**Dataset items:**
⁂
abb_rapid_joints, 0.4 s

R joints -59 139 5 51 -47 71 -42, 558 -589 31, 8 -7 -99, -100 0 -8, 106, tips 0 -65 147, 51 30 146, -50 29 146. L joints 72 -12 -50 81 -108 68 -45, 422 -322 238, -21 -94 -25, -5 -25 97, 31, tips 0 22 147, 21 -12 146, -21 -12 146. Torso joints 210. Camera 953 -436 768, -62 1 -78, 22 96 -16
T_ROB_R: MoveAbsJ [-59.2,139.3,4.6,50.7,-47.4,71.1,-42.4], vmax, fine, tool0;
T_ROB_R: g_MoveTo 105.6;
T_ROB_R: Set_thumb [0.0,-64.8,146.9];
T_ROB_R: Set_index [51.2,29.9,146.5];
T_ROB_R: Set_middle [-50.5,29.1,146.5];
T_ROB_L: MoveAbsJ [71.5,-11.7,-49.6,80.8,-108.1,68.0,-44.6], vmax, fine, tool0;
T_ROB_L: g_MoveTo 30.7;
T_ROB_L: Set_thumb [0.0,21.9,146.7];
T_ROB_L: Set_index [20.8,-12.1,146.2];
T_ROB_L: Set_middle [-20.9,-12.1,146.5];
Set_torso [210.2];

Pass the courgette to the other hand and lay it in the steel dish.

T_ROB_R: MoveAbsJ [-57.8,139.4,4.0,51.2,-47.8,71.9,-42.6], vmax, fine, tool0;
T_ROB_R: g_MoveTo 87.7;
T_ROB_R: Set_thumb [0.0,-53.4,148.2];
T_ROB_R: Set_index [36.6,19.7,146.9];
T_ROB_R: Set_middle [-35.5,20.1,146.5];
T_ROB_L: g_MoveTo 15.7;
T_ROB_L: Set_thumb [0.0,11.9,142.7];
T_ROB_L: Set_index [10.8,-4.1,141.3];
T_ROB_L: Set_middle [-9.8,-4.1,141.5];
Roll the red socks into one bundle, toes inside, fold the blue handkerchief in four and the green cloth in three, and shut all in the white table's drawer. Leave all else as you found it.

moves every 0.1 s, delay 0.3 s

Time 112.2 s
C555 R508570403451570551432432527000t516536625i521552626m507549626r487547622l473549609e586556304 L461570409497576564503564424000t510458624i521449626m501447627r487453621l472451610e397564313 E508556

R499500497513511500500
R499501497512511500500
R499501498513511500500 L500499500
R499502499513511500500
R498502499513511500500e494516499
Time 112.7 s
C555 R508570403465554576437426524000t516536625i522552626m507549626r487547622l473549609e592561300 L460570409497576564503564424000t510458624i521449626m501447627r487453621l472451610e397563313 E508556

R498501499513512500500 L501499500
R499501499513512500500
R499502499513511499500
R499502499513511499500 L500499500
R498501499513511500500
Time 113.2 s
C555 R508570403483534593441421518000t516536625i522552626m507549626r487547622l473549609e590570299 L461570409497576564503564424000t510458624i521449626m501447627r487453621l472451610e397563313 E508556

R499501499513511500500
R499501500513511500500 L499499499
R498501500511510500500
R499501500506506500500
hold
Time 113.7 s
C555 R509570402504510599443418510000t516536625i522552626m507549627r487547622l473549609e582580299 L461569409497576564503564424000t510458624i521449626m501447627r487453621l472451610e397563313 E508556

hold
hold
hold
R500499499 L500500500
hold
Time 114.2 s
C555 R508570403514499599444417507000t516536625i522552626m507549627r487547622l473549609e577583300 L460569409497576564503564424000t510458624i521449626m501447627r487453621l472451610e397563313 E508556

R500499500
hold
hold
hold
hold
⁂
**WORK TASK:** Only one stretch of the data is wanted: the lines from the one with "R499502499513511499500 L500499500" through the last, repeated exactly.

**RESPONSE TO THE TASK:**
R499502499513511499500 L500499500
R498501499513511500500
Time 113.2 s
C555 R508570403483534593441421518000t516536625i522552626m507549626r487547622l473549609e590570299 L461570409497576564503564424000t510458624i521449626m501447627r487453621l472451610e397563313 E508556

R499501499513511500500
R499501500513511500500 L499499499
R498501500511510500500
R499501500506506500500
hold
Time 113.7 s
C555 R509570402504510599443418510000t516536625i522552626m507549627r487547622l473549609e582580299 L461569409497576564503564424000t510458624i521449626m501447627r487453621l472451610e397563313 E508556

hold
hold
hold
R500499499 L500500500
hold
Time 114.2 s
C555 R508570403514499599444417507000t516536625i522552626m507549627r487547622l473549609e577583300 L460569409497576564503564424000t510458624i521449626m501447627r487453621l472451610e397563313 E508556

R500499500
hold
hold
hold
hold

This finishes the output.